Drugs of this class should not be used during pregnancy in large doses or for a prolonged time.

Since it has not yet been determined whether the level of systemic absorption of topical glucocorticosteroids is sufficient to produce detectable concentrations in breast milk, either breastfeeding should be discontinued or the drug should be used, considering how necessary it is for the mother.

Pediatric Use

The drug may be used with caution in children aged 2 years and older.

Special Precautions

If irritation or hypersensitivity develops during the use of Diprosalic® ointment, treatment should be discontinued.

In case of secondary infection, appropriate therapy should be prescribed.

When glucocorticosteroids are applied topically, especially in children, side effects characteristic of systemic glucocorticosteroids may occur, including suppression of the hypothalamic-pituitary-adrenal system function.

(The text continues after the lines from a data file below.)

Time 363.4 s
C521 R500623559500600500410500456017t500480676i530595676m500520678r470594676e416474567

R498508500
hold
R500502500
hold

Systemic absorption of glucocorticosteroids and salicylic acid during topical application will be higher when using occlusive dressings, as well as when applied to extensive body surfaces.

When discontinuing the drug after long-term treatment, it is recommended to do so gradually.

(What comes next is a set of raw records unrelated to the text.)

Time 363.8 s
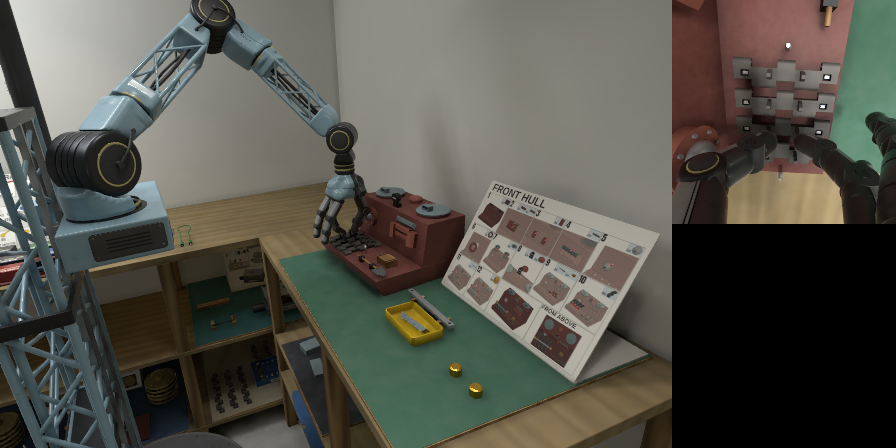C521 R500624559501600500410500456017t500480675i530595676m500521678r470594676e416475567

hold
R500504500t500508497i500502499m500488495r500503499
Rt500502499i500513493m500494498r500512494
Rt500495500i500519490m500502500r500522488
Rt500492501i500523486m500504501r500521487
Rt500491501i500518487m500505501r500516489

Diprosalic® ointment is not intended for use in ophthalmology. Contact with eyes and mucous membranes should be avoided.

Use in pediatrics.

The drug may be used with caution in children aged 2 years and older.

Children are more susceptible to the risk of hypothalamic-pituitary-adrenal system function suppression due to the use of topical glucocorticosteroids than adults, due to their larger body surface area to weight ratio and, accordingly, increased absorption of the drug.

There have been reports of decreased hypothalamic-pituitary-adrenal system function, Cushing’s syndrome, growth retardation, insufficient weight gain, and increased intracranial pressure in children receiving topical glucocorticosteroids. Suppression of hypothalamic-pituitary-adrenal system function in children is determined by low plasma cortisol levels and lack of response to adrenocorticotropic hormone stimulation. Increased intracranial pressure is manifested by bulging fontanelle, headaches, and bilateral papilledema.

Overdose

Excessive and prolonged use of topical glucocorticosteroids can cause suppression of the pituitary-adrenal system function, leading to secondary adrenal insufficiency and manifestations of hypercortisolism, including Cushing’s syndrome.

Appropriate symptomatic treatment is indicated. Acute symptoms of hypercortisolism are usually reversible.

Storage Conditions

Store in a dark place, out of the reach of children, at a temperature from 2 to 30°C (86°F).

Shelf Life

The shelf life is 5 years from the date of production.

Dispensing Status

The drug is approved for use as an over-the-counter product.

Important Safety Information

This information is for educational purposes only and does not replace professional medical advice. Always consult your doctor before use. Dosage and side effects may vary. Use only as prescribed.